Ciudad De México, 25 de junio de 2026.- La migración de retorno debería ser entendida como una oportunidad de desarrollo, pues cada migrante que vuelve trae experiencia, conocimientos, redes de contacto y una visión distinta del mundo. Sin embargo, la respuesta institucional en México continúa siendo fragmentada: existen oficinas de atención, programas temporales y esfuerzos locales valiosos, pero no una estrategia nacional capaz de responder a la magnitud del fenómeno.
Hacen falta políticas integrales de empleo, certificación de competencias laborales, acceso a financiamiento, apoyo psicológico, capacitación y reunificación familiar. Aunque México celebra a los migrantes como héroes nacionales cuando envían remesas y reconoce que sostienen economías locales compensando las carencias estructurales del país, cuando los migrantes regresan a casa dejan de ser una prioridad.
La Comisión Económica para América Latina y el Caribe (Cepal) dio a conocer su informe ‘Trayectorias de la migración de retorno en México, 2015-2025’, estudio que confirma que regresar a México no significa recuperar oportunidades, sino enfrentar nuevas formas de precariedad, discriminación e incertidumbre laboral. Los migrantes retornados encuentran mayores dificultades para incorporarse al mercado laboral formal, situación que se agrava en el caso de las mujeres, quienes enfrentan obstáculos todavía más severos.
El empleo es un factor fundamental para la reintegración social y económica según la Cepal. No obstante, el Estado mexicano sigue sin construir mecanismos suficientes para aprovechar la experiencia, habilidades y conocimientos que miles de mexicanos adquirieron durante años de trabajo en Estados Unidos. Miles de trabajadores vuelven con experiencia en construcción, manufactura, logística, agricultura especializada, servicios y administración de negocios; muchos dominan el inglés, conocen procesos industriales avanzados y han desarrollado capacidades empresariales, pero al volver descubren que buena parte de su experiencia carece de reconocimiento institucional.

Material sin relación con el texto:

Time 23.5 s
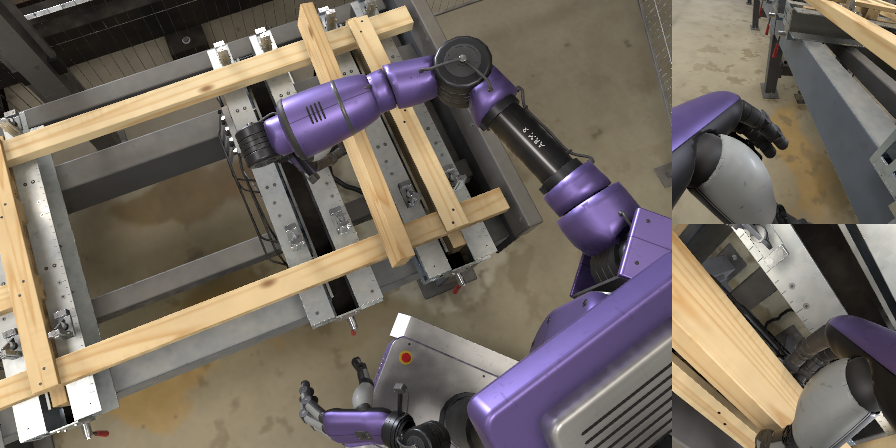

Organizaciones como #FuerzaMigrante han advertido precisamente este problema desde hace años. Daniel Lee afirmó: “El migrante vale mientras envía dólares”. Agregó que “México ha aprendido a depender de sus migrantes cuando están lejos. Lo que aún no aprende es a recibirlos cuando regresan”.
Lee destacó que “México, sí estimado lector, ha construido una de las contradicciones más crueles de su política migratoria”, donde “el héroe económico se convierte en un problema administrativo. El trabajador admirado se transforma en una estadística incómoda”. Finalmente, advirtió que “desaprovechar ese potencial constituye una enorme irresponsabilidad económica, pero también una profunda injusticia social”.